While the remains of Alicia Showalter Reynolds were discovered in Virginia in May 1996, the partial remains of the earliest known victim tied to the Gilgo killer had been found in April 1996. That’s when two female legs washed up in the Davis Park community of Fire Island. The victim’s skull was discovered in 2011 during the Gilgo investigation on Ocean Parkway. This year, after Heuermann’s arrest, the Fire Island victim was identified as Karen Vergata.

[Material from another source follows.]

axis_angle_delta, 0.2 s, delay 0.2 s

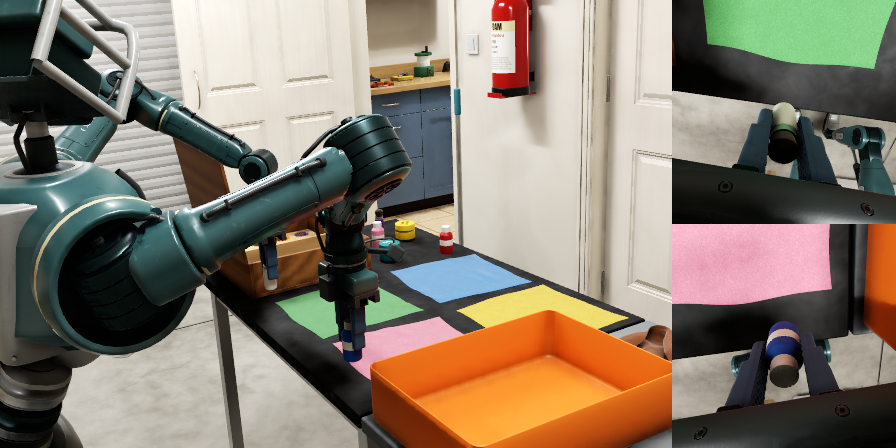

“If he kept souvenirs of his victims, I just wonder if there’s evidence in his house that investigators have that would somehow link him to my sister’s death,” Patrick Showalter said.

Local and state police spent 12 days combing through Heuermann’s house, even digging up his backyard.

“I would like them to look at the DNA evidence again,” Barbara Josenhans said of her sister’s Virginia case, “and see if there’s any sort of correlations, now that we have all these new tools with genetic databases.”

Josenhans recalled how she drove home to Virginia from college on her 21st birthday to attend her sister’s funeral.

Dr. Patrick Showalter said he was three days away from his medical school graduation — and a month away from his wedding — when Alicia’s body was found.

His slain sister was working on a vaccine to combat parasitic infections in developing nations when she was killed. A lecture series was later named for her at Johns Hopkins University, and Alicia Showalter Reynolds received her doctorate posthumously.